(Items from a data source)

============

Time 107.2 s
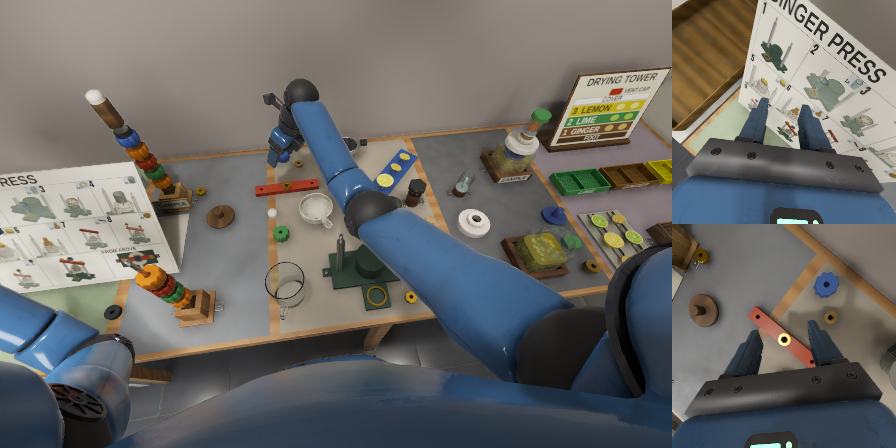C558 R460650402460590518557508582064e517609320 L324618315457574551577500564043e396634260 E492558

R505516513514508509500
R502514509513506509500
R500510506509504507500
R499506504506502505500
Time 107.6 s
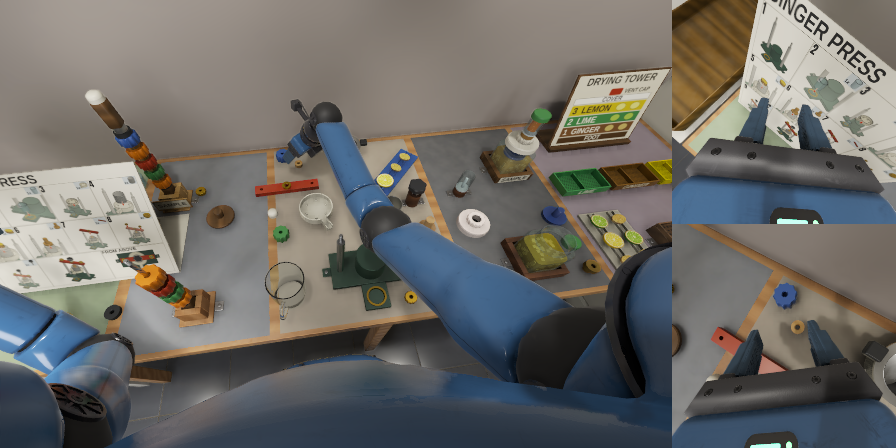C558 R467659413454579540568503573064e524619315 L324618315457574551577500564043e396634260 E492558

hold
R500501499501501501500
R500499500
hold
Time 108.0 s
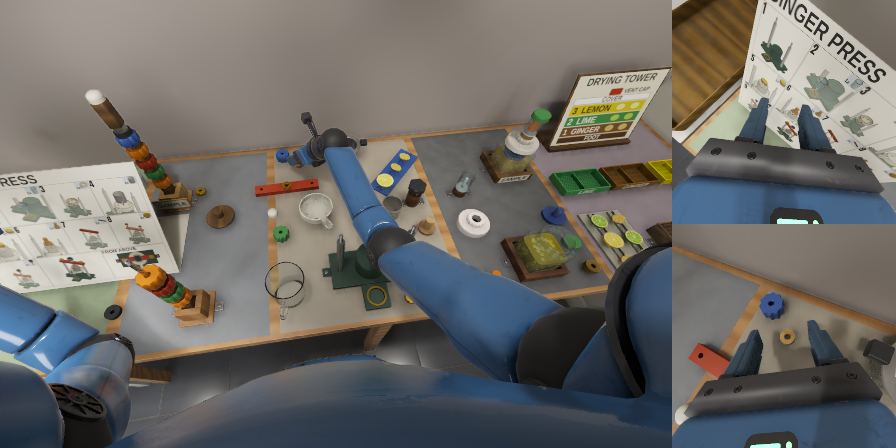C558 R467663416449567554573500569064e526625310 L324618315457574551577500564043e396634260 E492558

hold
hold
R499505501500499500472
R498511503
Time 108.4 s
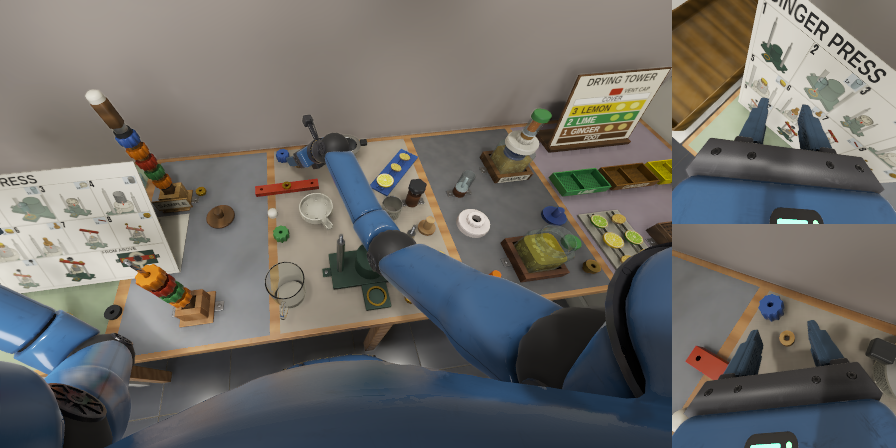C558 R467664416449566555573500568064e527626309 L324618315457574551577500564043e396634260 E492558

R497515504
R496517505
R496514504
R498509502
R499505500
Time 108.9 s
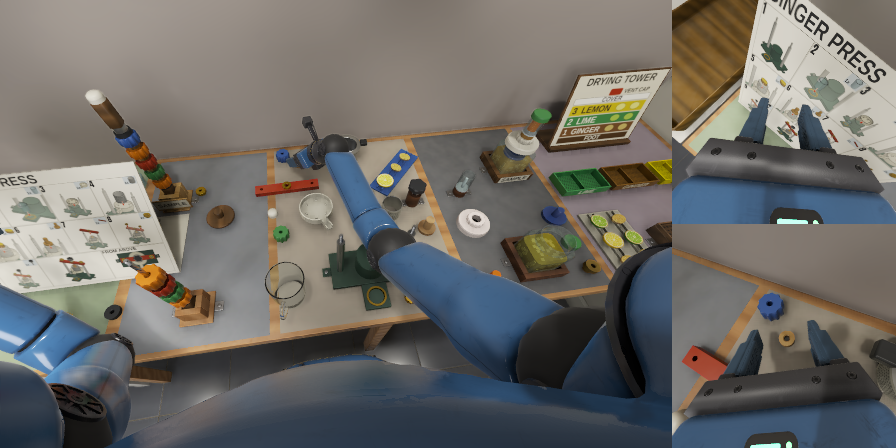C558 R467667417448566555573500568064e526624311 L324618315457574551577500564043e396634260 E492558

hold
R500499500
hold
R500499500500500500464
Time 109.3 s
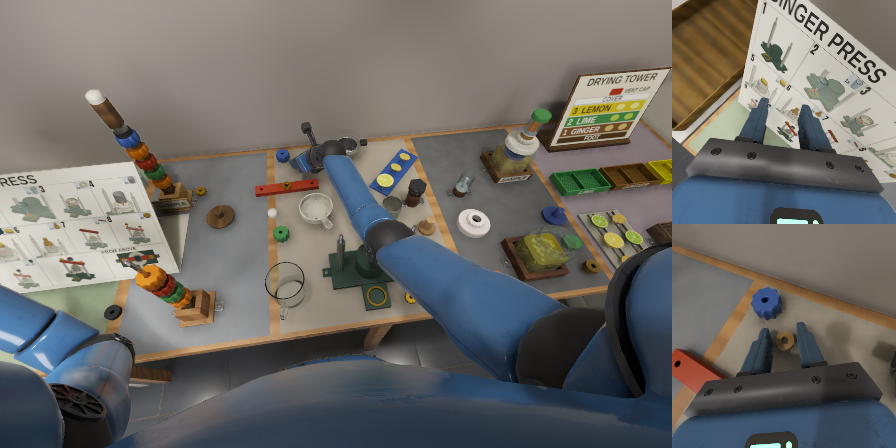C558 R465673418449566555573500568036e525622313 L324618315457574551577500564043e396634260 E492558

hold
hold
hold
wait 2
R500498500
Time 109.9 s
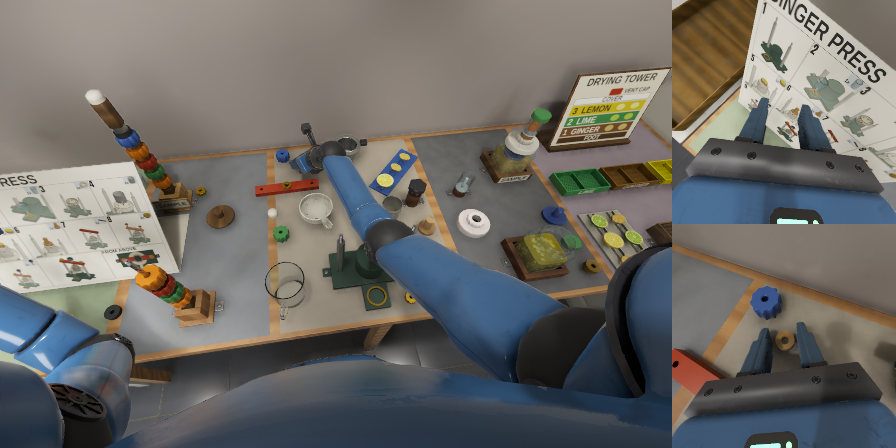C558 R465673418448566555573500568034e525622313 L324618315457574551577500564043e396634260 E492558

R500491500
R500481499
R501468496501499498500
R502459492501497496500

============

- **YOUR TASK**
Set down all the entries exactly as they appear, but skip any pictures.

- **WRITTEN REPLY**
Time 107.2 s
C558 R460650402460590518557508582064e517609320 L324618315457574551577500564043e396634260 E492558

R505516513514508509500
R502514509513506509500
R500510506509504507500
R499506504506502505500
Time 107.6 s
C558 R467659413454579540568503573064e524619315 L324618315457574551577500564043e396634260 E492558

hold
R500501499501501501500
R500499500
hold
Time 108.0 s
C558 R467663416449567554573500569064e526625310 L324618315457574551577500564043e396634260 E492558

hold
hold
R499505501500499500472
R498511503
Time 108.4 s
C558 R467664416449566555573500568064e527626309 L324618315457574551577500564043e396634260 E492558

R497515504
R496517505
R496514504
R498509502
R499505500
Time 108.9 s
C558 R467667417448566555573500568064e526624311 L324618315457574551577500564043e396634260 E492558

hold
R500499500
hold
R500499500500500500464
Time 109.3 s
C558 R465673418449566555573500568036e525622313 L324618315457574551577500564043e396634260 E492558

hold
hold
hold
wait 2
R500498500
Time 109.9 s
C558 R465673418448566555573500568034e525622313 L324618315457574551577500564043e396634260 E492558

R500491500
R500481499
R501468496501499498500
R502459492501497496500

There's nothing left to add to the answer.